Artificial Intelligence (AI) can be defined as computer systems designed to solve a wide range of activities, that are “normally considered to require knowledge, perception, reasoning, learning, understanding and similar cognitive abilities” [1]. Having intelligent machines capable of imitating human’s actions, performances and activities seems to be the most common illustration about AI. One needs to recognise AI as being convoluted – thus, machine learning, big data and other terms as automatization must hold a seat when discussing AI.  Machine learning, for example, is defined as the ability of computer systems to improve their performance without explicitly programmed instructions: a system will be able to learn independently without human intervention [2]. To do this, machine learning develops new algorithms, different from the ones that were previously programmed, and includes them as new inputs it has acquired during the previous interactions.

The capabilities of machine learning may put privacy and data protection in jeopardy. Therefore, ascertaining liability would be inevitable and would imply the consideration of inter alia all plausible actors that can be called upon account.

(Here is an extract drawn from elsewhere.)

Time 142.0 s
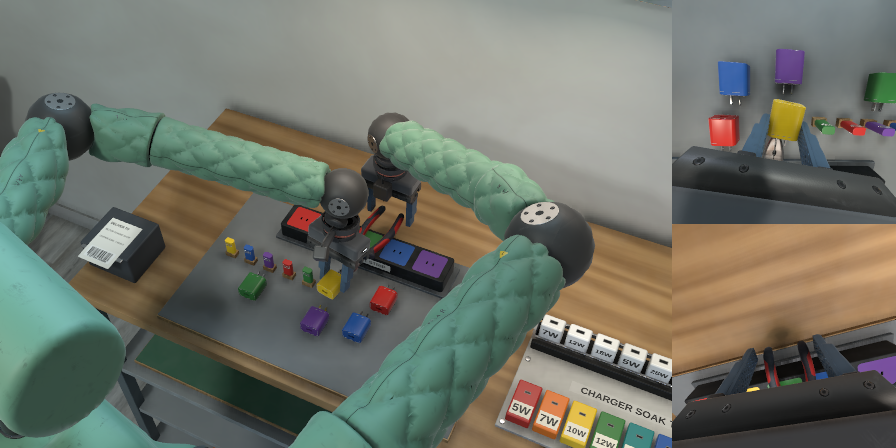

Under the General Data Protection Regulation (GDPR), the principle of accountability is intrinsically linked to the principle of transparency. Transparency empowers data subjects to hold data controllers and processors accountable and to exercise control over their personal data. Accountability requires transparency of processing operations, however transparency does not constitute accountability [3]. On the contrary, transparency acts as an accountability’ helper – e.g. helping to avoid barriers, such as opacity.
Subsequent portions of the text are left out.